LAWS(PVC)-1921-4-131

RAJA PEARY MOHAN MUKERJI Vs. MONOHAR MUKERJI

Decided On April 19, 1921
RAJA PEARY MOHAN MUKERJI Appellant
V/S
MONOHAR MUKERJI Respondents

JUDGEMENT

(1.) MANY questions were originally involved in the dispute which has given rise to this appeal, but of these two only remain. The first relates to the continuance of the appellant Raja Peary Mohan Mukerji in the office of shebait to the debottar estate of Sri Sri Iswar Gopaleswar Shiva Thakur and Sri Sri Iswar Shridhar Thakur, and the second to the purchase in January, 1913, of a certain lot known as lot Bahirgora, which was sold in execution under circumstances to which their Lordships will briefly refer.

(2.) BY his will, dated September 11, 1840, Jaga Mohan Mukerji dedicated certain properties to the worship of the two Thakurs established by him, for the annual celebration of the Durga Puja, the Sradh of ancestors, and other pious usages, the will providing for the order of succession to the office of the shebait among the testator's own descendants. The testator died shortly after the execution of his will, and in September of 1890 the succession to the shebaitship opened, owing to the death of the then shebait. Disputes arose as to who was the true successor, which resulted in a decree of January 29, 1894, that one Bijoy Krishna was the rightful shebait, but on the day of the decree he died. Further litigation then ensued between the sons of Bijoy Krishna and the Raja who is the appellant in the first of these appeals, which ultimately resulted in a decree of June 30, 1903, made by the Subordinate Judge in favour of the sons of Bijoy Krishna for Rs. 45,960, which sum it was ordered should be recovered by the plaintiffs out of the debottar estate in the hands of the Raja as its shebait. Appeals were taken from this judgment to the High Court, and again from the High Court to His Majesty in Council (1909) L.R. 37 I.A. 27, but these appeals failed. Execution proceedings were then instituted in order to secure a sale out of the debottar estate of the lot that is now in dispute, and on January 14, 1913, the said lot was sold at a public Court sale for Rs. 1,56,600 to the appellant in the second appeal, who is the son of the Raja.
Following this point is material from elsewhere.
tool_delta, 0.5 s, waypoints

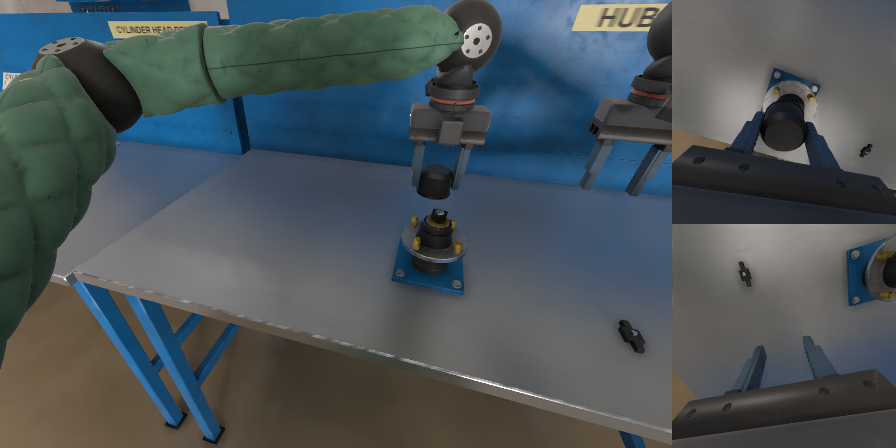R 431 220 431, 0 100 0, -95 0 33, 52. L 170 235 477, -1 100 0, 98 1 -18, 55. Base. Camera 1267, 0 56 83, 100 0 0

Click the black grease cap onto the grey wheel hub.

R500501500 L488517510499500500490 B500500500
(3.) UPON the question of the removal of the Raja, the learned Subordinate Judge thought that there was no sufficient charge of misconduct to justify his removal; but the High Court took a different view, and thought that the protracted litigations by which the estate had become heavily. burdened with debts, and the circumstances associated with the claims which he was seeking to establish against the estate for litigation expenses, were such as to render it undesirable that he should continue in the office. They also found that the purchase could not be sustained. Their Lordships are not prepared to interfere with these conclusions. The grounds for removing a shebait from his office may not be identical with those upon which a trustee would be removed in this country. The close intermingling of duties and personal interest which together make up the office of shebait may well prevent the closeness of the analogy, but as part of the office it is indisputable that there are duties which must be performed, that the estate does need to be safeguarded and kept in proper custody, and if it be found that a man in the exercise of his duties has put himself in a position in which the Court thinks that the obligations of his office can no longer be faithfully discharged, that is sufficient ground for his removal. It is this that forms the foundation of the judgment of the High Court, and the appellant has not satisfied their Lordships that the facts were misinterpreted or the reasoning unsound.